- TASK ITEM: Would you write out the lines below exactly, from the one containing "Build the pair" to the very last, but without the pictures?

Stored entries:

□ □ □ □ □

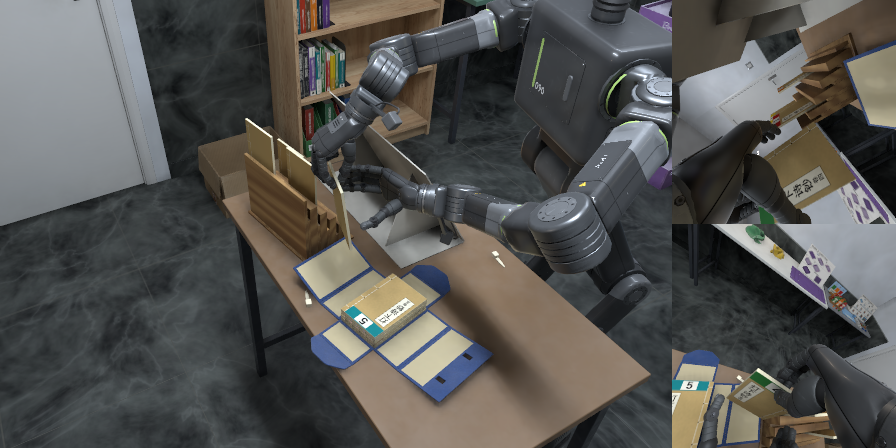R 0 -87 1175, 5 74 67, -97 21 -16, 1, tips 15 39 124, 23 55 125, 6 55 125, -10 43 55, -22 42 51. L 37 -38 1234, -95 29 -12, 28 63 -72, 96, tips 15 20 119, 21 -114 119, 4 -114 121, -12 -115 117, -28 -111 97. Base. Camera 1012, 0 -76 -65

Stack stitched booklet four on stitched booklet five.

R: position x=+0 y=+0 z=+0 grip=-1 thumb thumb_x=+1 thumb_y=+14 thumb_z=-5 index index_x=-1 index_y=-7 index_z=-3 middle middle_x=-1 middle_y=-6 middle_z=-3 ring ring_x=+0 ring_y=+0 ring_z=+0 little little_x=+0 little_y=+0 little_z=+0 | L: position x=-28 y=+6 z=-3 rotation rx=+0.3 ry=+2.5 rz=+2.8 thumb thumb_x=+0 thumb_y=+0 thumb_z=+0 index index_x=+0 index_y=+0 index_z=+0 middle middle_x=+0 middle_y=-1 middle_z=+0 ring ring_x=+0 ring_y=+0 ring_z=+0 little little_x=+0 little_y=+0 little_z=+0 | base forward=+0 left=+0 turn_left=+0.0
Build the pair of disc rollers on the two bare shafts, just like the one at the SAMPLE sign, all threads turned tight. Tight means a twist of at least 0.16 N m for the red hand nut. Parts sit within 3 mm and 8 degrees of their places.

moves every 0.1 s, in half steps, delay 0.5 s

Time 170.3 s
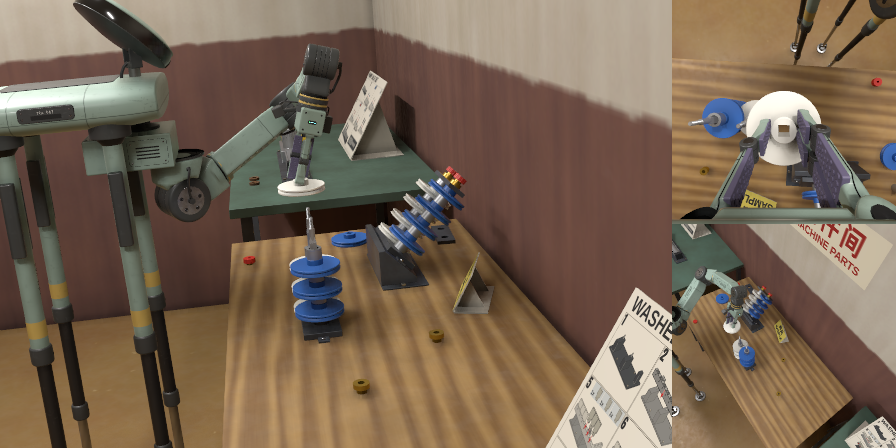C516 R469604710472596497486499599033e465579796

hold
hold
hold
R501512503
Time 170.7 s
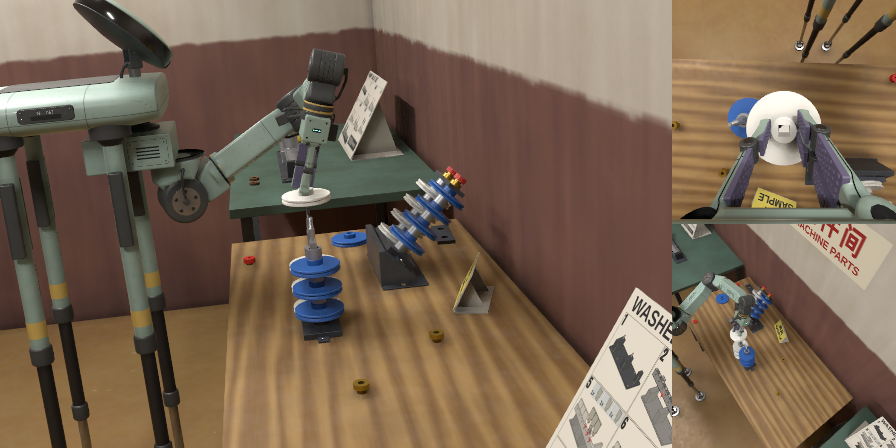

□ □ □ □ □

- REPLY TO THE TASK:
Build the pair of disc rollers on the two bare shafts, just like the one at the SAMPLE sign, all threads turned tight. Tight means a twist of at least 0.16 N m for the red hand nut. Parts sit within 3 mm and 8 degrees of their places.

moves every 0.1 s, in half steps, delay 0.5 s

Time 170.3 s
C516 R469604710472596497486499599033e465579796

hold
hold
hold
R501512503
Time 170.7 s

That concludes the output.